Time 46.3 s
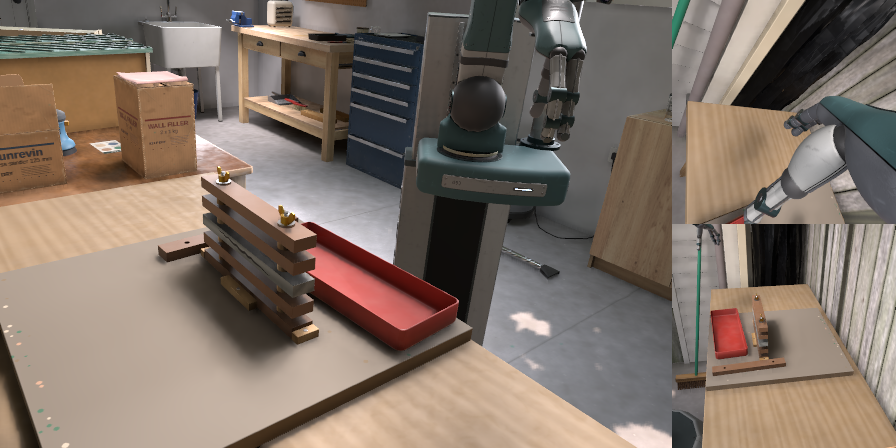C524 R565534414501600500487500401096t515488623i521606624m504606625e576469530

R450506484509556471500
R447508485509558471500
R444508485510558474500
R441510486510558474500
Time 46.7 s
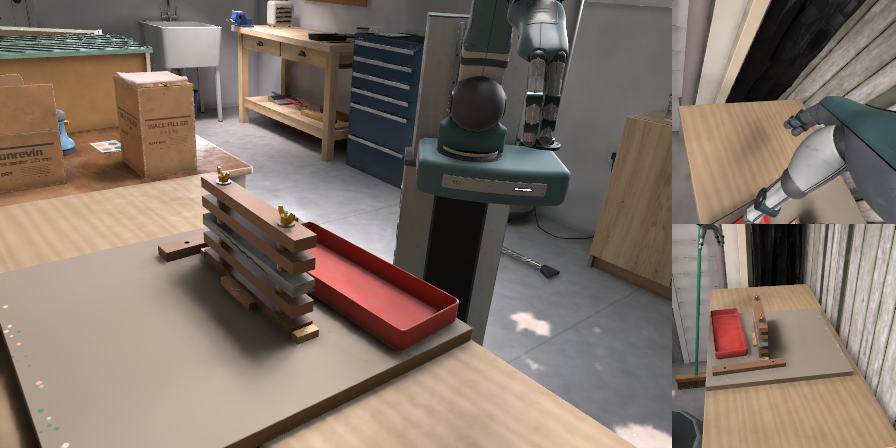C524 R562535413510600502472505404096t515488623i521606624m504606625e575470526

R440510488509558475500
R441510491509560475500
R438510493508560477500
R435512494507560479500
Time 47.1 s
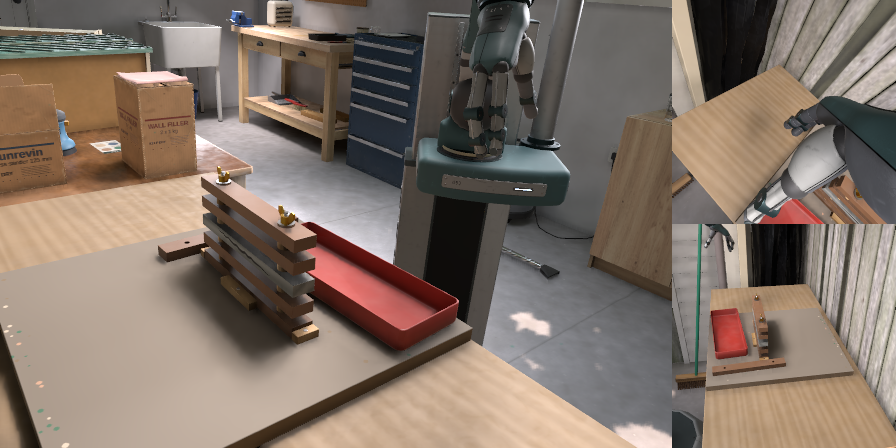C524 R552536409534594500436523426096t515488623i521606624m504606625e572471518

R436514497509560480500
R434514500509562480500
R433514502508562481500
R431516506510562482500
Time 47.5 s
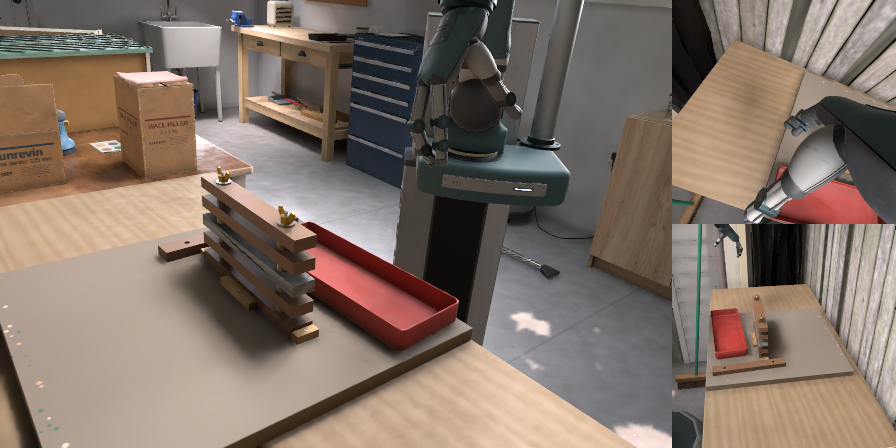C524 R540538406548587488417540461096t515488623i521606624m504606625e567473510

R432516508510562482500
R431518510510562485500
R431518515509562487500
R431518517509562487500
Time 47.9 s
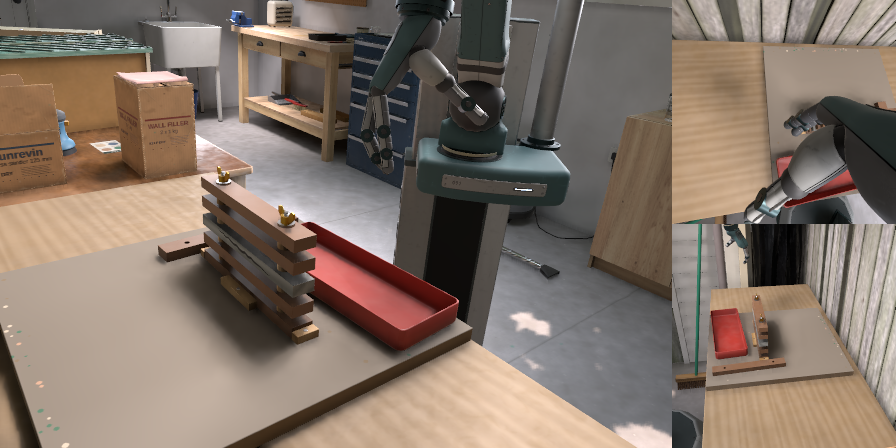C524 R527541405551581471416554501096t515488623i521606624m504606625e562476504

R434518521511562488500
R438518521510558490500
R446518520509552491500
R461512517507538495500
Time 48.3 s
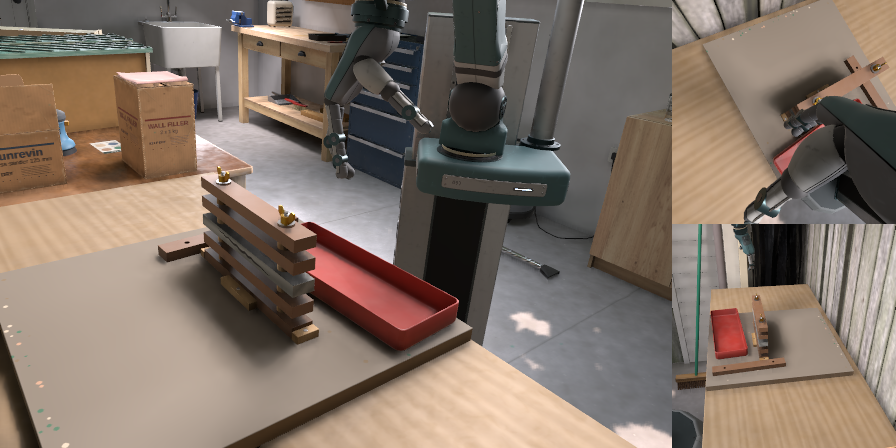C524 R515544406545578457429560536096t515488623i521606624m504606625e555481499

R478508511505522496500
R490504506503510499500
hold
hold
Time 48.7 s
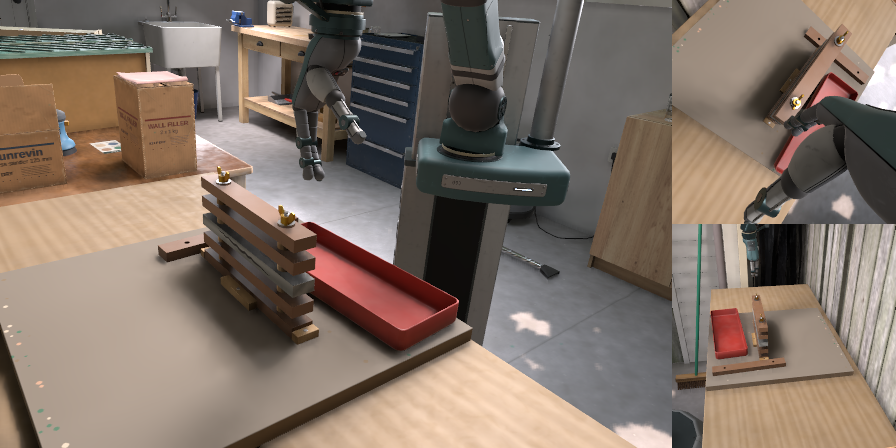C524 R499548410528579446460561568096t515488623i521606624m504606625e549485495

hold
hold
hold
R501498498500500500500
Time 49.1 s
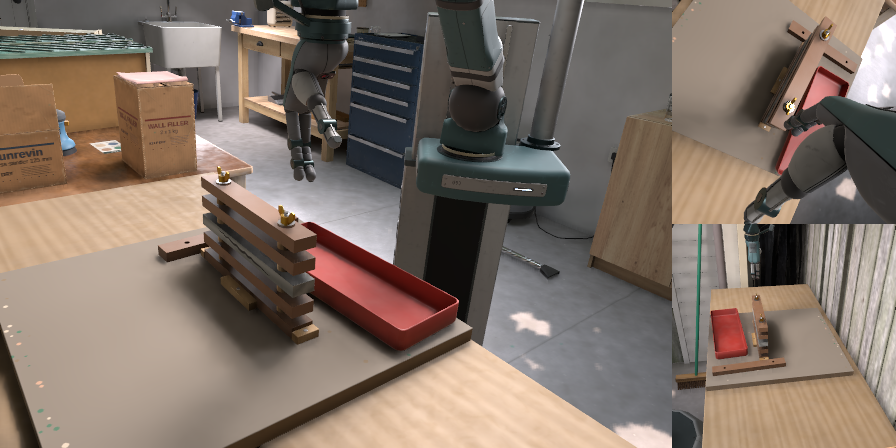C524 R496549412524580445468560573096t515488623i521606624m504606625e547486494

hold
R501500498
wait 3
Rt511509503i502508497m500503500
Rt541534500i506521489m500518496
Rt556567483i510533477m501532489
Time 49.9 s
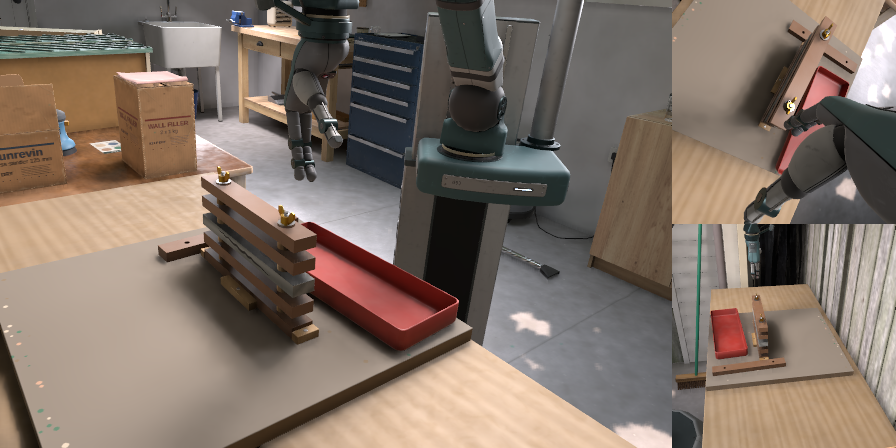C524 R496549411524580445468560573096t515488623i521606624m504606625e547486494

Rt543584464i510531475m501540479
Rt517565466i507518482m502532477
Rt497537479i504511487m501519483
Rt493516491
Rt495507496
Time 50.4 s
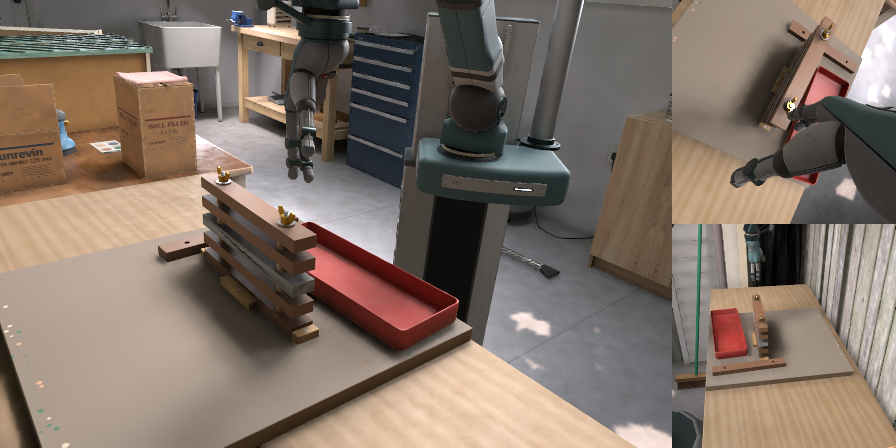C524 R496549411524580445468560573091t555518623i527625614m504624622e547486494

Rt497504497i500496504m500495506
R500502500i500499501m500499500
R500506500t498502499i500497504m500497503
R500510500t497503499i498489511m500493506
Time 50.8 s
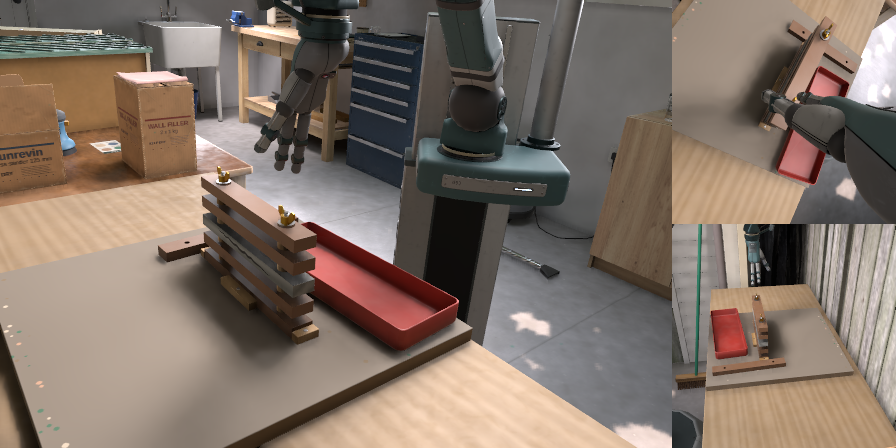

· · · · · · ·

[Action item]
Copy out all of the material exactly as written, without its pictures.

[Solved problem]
Time 46.3 s
C524 R565534414501600500487500401096t515488623i521606624m504606625e576469530

R450506484509556471500
R447508485509558471500
R444508485510558474500
R441510486510558474500
Time 46.7 s
C524 R562535413510600502472505404096t515488623i521606624m504606625e575470526

R440510488509558475500
R441510491509560475500
R438510493508560477500
R435512494507560479500
Time 47.1 s
C524 R552536409534594500436523426096t515488623i521606624m504606625e572471518

R436514497509560480500
R434514500509562480500
R433514502508562481500
R431516506510562482500
Time 47.5 s
C524 R540538406548587488417540461096t515488623i521606624m504606625e567473510

R432516508510562482500
R431518510510562485500
R431518515509562487500
R431518517509562487500
Time 47.9 s
C524 R527541405551581471416554501096t515488623i521606624m504606625e562476504

R434518521511562488500
R438518521510558490500
R446518520509552491500
R461512517507538495500
Time 48.3 s
C524 R515544406545578457429560536096t515488623i521606624m504606625e555481499

R478508511505522496500
R490504506503510499500
hold
hold
Time 48.7 s
C524 R499548410528579446460561568096t515488623i521606624m504606625e549485495

hold
hold
hold
R501498498500500500500
Time 49.1 s
C524 R496549412524580445468560573096t515488623i521606624m504606625e547486494

hold
R501500498
wait 3
Rt511509503i502508497m500503500
Rt541534500i506521489m500518496
Rt556567483i510533477m501532489
Time 49.9 s
C524 R496549411524580445468560573096t515488623i521606624m504606625e547486494

Rt543584464i510531475m501540479
Rt517565466i507518482m502532477
Rt497537479i504511487m501519483
Rt493516491
Rt495507496
Time 50.4 s
C524 R496549411524580445468560573091t555518623i527625614m504624622e547486494

Rt497504497i500496504m500495506
R500502500i500499501m500499500
R500506500t498502499i500497504m500497503
R500510500t497503499i498489511m500493506
Time 50.8 s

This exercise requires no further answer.